Drastic improvements in cross-domain and zero-shot scenarios, often with >20% reduction in RMSE or AbsRel on challenging benchmarks (Yin et al., 2020, Hyoseok et al., 10 Feb 2025, Cho et al., 1 Feb 2026).
Enabling of robust few-shot/few-anchor generalization by decoupling low-level structure from absolute calibration.

The pseudo metric depth paradigm supports a spectrum of hybrid priors:

Range-masked and sharpness-centric priors incorporate multiple synthetic and real sources, range gating, and domain-gap minimization to build explicit, highly transferable priors for panoramic and complex environments (Lin et al., 18 Dec 2025).
Local Topological and Linguistic Guidance: Multi-modal frameworks (e.g., vision-language) estimate dense, spatially varying affine transformations from semantic context and sparse cues, producing pixel-wise pseudo metric priors that can be further refined with contrastive supervision (Cui et al., 16 Jun 2025).
Ground-constraint and planar priors: Explicit geometric assumptions (e.g., known ground plane) can be injected to stabilize metric scale in self-supervised or unsupervised settings (Cecille et al., 2024).

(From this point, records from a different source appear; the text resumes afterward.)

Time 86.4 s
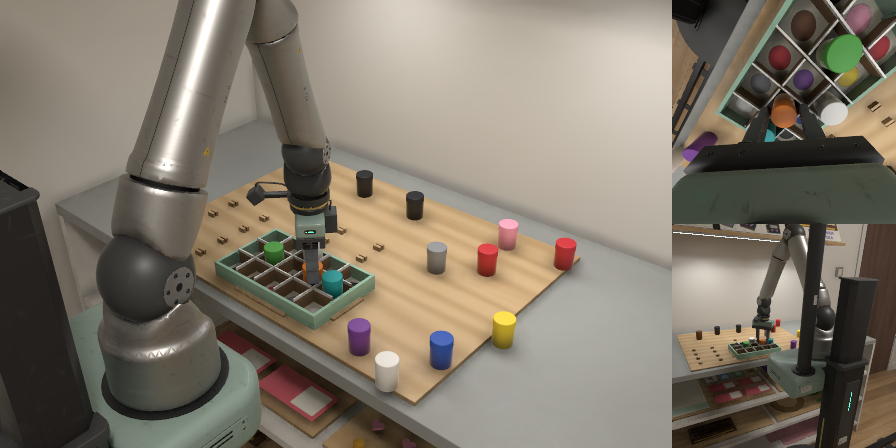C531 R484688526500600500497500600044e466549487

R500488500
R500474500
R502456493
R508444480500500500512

6. Theoretical Aspects and Extensions

From a formal perspective, pseudo metric depth priors are not true metrics, but their mathematical properties are well characterized:

Affine and Isometry Invariance: They respect major transformation groups, which is both a strength for generalization and a limitation if absolute positioning is needed (Yin et al., 2020, Staerman et al., 2021).
Robustness and Consistency: Pseudo-metrics constructed via depth-trimmed regions or gradient-Poisson fusion exhibit high robustness to outliers and domain shifts, with theoretical and empirical guarantees (Staerman et al., 2021, Cho et al., 1 Feb 2026).
Probability Distribution Comparison: Related constructions in distributional geometry define pseudo-metrics based on the Hausdorff distance of depth-trimmed regions, generalizing quantile and Wasserstein metrics (Staerman et al., 2021).

A plausible implication is that future research may extend the pseudo-metric prior concept to nonlinear, locally-adaptive models (e.g., polynomial or neural warps), integrate predictive uncertainty propagation, or end-to-end learn both the affine alignment and fine-structure refinement within large, mixed-prior settings (Wang et al., 15 May 2025).

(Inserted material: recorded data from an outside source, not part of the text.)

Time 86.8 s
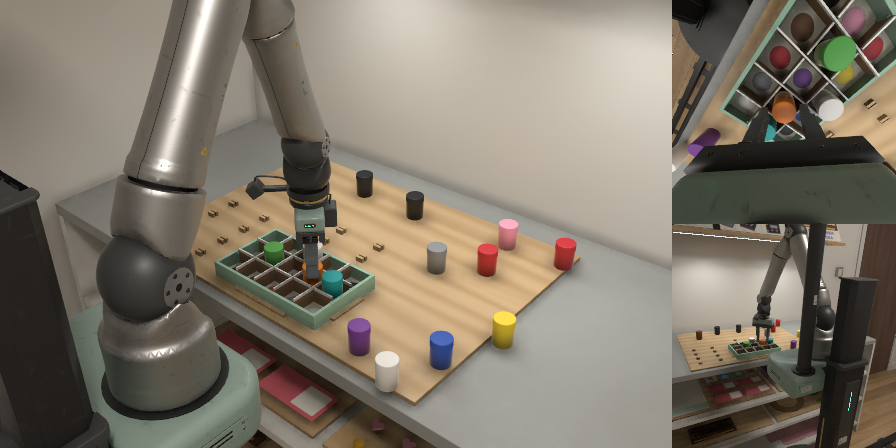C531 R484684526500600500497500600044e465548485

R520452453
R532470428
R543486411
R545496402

7. Limitations and Open Directions

Key recognized limitations include:

Requirement for external metric cues at test time to recover true scale, unless geometric priors (e.g., ground plane) are available (Cecille et al., 2024, Hyoseok et al., 10 Feb 2025).
Potential for residual bias in domain transitions, especially under severe appearance or sensor distribution shift (Lin et al., 18 Dec 2025).
Scaling issues for full-resolution inference and memory in foundation models (Wang et al., 15 May 2025).

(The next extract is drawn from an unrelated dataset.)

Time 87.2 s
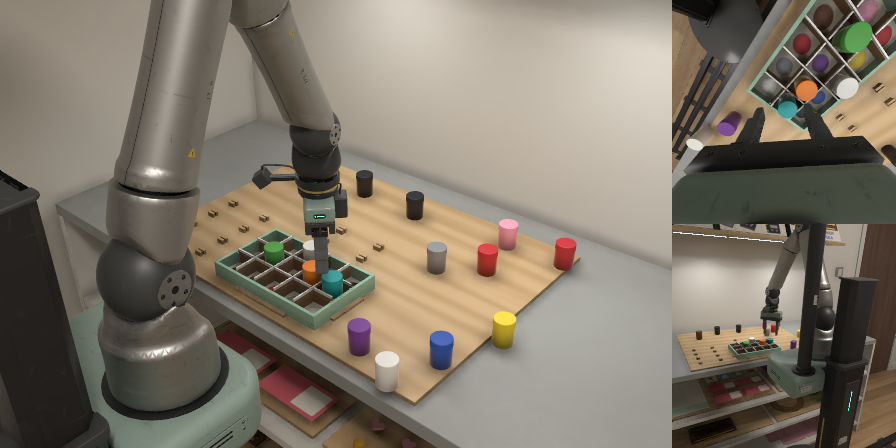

Ongoing directions include simultaneous learning of alignment and refinement, uncertainty-aware prior fusion, and closed-loop integration of pseudo metric priors into robotics, AR, and SLAM systems.

For foundational coverage of the pseudo metric depth prior concept and its application in diverse monocular, fusion, and completion pipelines, see "DiverseDepth: Affine-invariant Depth Prediction Using Diverse Data" (Yin et al., 2020), "Depth Anything with Any Prior" (Wang et al., 15 May 2025), "Zero-shot Depth Completion via Test-time Alignment with Affine-invariant Depth Prior" (Hyoseok et al., 10 Feb 2025), "OASIS-DC: Generalizable Depth Completion via Output-level Alignment of Sparse-Integrated Monocular Pseudo Depth" (Cho et al., 1 Feb 2026), and related works.